= Applegate mechanism =

Stellar phenomenon

The Applegate mechanism (Applegate's mechanism or Applegate effect) explains long term orbital period variations seen in certain eclipsing binaries. As a main sequence star goes through an activity cycle, the outer layers of the star are subject to a magnetic torque changing the distribution of angular momentum, resulting in a change in the star's oblateness. The orbit of the stars in the binary pair is gravitationally coupled to their shape changes, so that the period shows modulations (typically on the order of ∆P/P ~ 10^{−6}) on the same time scale as the activity cycles (typically on the order of decades).

==Introduction==
Careful timing of eclipsing binaries has shown that systems showing orbital period modulations on the order of ∆P/P ~ 10^{−5} over a period of decades are quite common. A striking example of such a system is Algol, for which the detailed observational record extends back over two centuries. Over this span of time, a graph of the time dependence of the difference between the observed times of eclipses versus the predicted times shows a feature (termed the "great inequality") with a full amplitude of 0.3 days and a recurrent time scale of centuries. Superimposed on this feature is a secondary modulation with a full amplitude of 0.06 days and a recurrent time scale of about 30 years. Orbital period modulations of similar amplitude are seen in other Algol binaries as well.

Although recurrent, these period modulations do not follow a strictly regular cycle. Irregular recurrence rules out attempts to explain these period modulations as being due to apsidal precession or the presence of distant, unseen companions. Apsidal precession explanations also have the problem that they require an eccentric orbit, but the systems in which these modulations are observed often show orbits of little eccentricity. Furthermore, third body explanations have the issue that in many cases, a third body massive enough to produce the observed modulation should not have managed to escape optical detection, unless the third body were quite exotic.

Another phenomenon observed in certain Algol binaries has been monotonic period increases. This is quite distinct from the far more common observations of alternating period increases and decreases explained by the Applegate mechanism. Monotonic period increases have been attributed to mass transfer, usually (but not always) from the less massive to the more massive star.

==Mechanism==
The time scale and recurrence patterns of these orbital period modulations suggested to Matese and Whitmire (1983) a mechanism invoking changes in the quadrupole moment of one star with subsequent spin-orbit coupling. However, they could not provide any convincing explanation for what might cause such fluctuations in the quadrupole moment.
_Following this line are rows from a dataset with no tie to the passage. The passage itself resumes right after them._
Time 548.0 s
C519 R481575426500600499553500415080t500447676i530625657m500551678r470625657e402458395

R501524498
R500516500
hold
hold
Taking the Matese and Whitmire mechanism as a basis, Applegate argued that changes in the radius of gyration of one star could be related to magnetic activity cycles. Supportive evidence for his hypothesis came from the observation that a large fraction of the late-type secondary stars of Algol binaries appear to be rapidly rotating convective stars, implying that they should be chromospherically active. Indeed, orbital period modulations are seen only in Algol-type binaries containing a late-type convective star.
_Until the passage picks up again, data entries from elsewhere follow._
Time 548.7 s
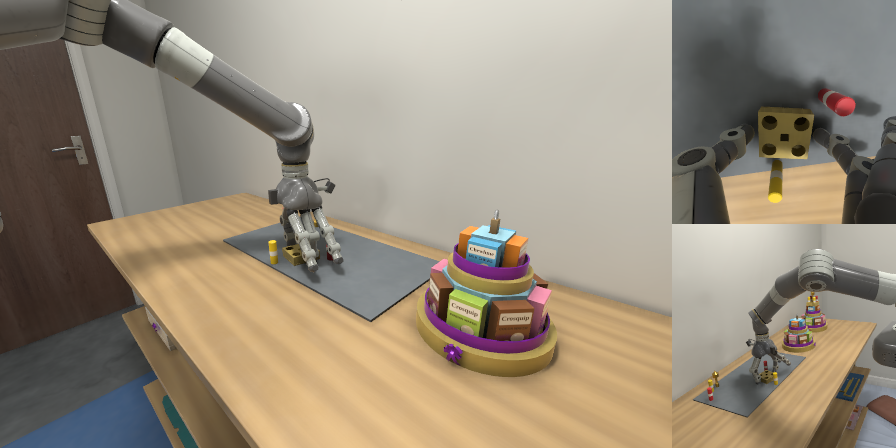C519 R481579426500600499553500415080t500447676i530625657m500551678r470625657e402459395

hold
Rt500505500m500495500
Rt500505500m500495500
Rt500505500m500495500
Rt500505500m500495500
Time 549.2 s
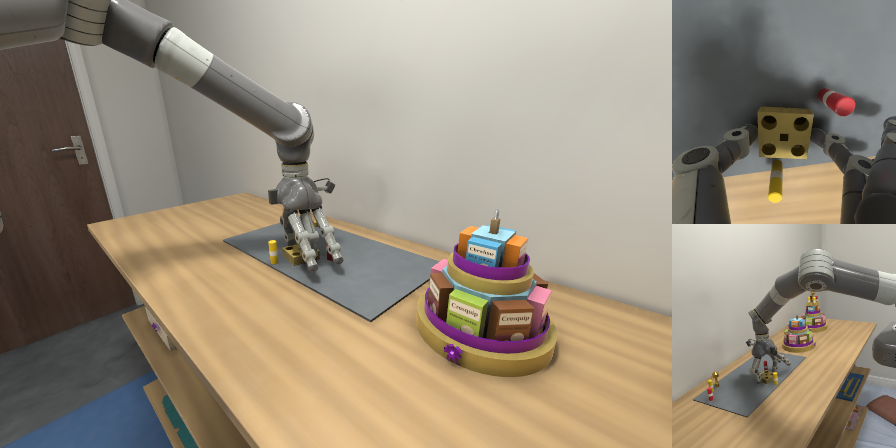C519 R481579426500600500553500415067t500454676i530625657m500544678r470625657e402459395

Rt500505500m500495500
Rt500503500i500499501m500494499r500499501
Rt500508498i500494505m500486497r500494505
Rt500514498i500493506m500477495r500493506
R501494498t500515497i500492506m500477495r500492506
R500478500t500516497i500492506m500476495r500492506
Given that gravitational quadrupole coupling is involved in producing orbital period changes, the question remained of how a magnetic field could induce such shape changes. Most models of the 1980s assumed that the magnetic field would deform the star by distorting it away from hydrostatic equilibrium. Marsh and Pringle (1990) demonstrated, however, that the energy required to produce such deformations would exceed the total energy output of the star.

A star does not rotate as a solid body. The outer parts of a star contribute most to a star's quadrupole moment. Applegate proposed that as a star goes through its activity cycle, magnetic torques could cause a redistribution of angular momentum within a star. As a result, the rotational oblateness of the star will change, and this change would ultimately result in changing the orbital period via the Matese and Whitmire mechanism. Energy budget calculations indicate that the active star typically should be variable at the ΔL/L ≈ 0.1 level and should be differentially rotating at the ΔΩ/Ω ≈ 0.01 level.

==Applicability==
The Applegate mechanism makes several testable predictions:
- Luminosity variations in the active star should correspond to modulations in the orbital period.
- Any other indicator of magnetic activity (i.e. sunspot activity, coronal X-ray luminosity, etc.) should also show variations corresponding to modulations in the orbital period.
- Since large changes in the radius of the star are ruled out by considerations of energetics, luminosity variations should be entirely due to temperature variations.

Tests of the above predictions have been supportive of the mechanism's validity, but not unambiguously so.

The Applegate effect provides a unified explanation for many (but not all) ephemeris curves for a wide class of binaries, and it may aid in the understanding of the dynamo activity seen in rapidly rotating stars.

The Applegate mechanism has also been invoked to explain variations in the observed transit times of extrasolar planets, in addition to other possible effects such as tidal dissipation and the presence of other planetary bodies.

However, there are many stars for which the Applegate mechanism is inadequate. For example, the orbital period variations in certain eclipsing post-common-envelope binaries are an order of magnitude larger than can be accommodated by the Applegate effect, with magnetic braking or a third body in a highly elliptical orbit providing the only known mechanisms able to explain the observed variation.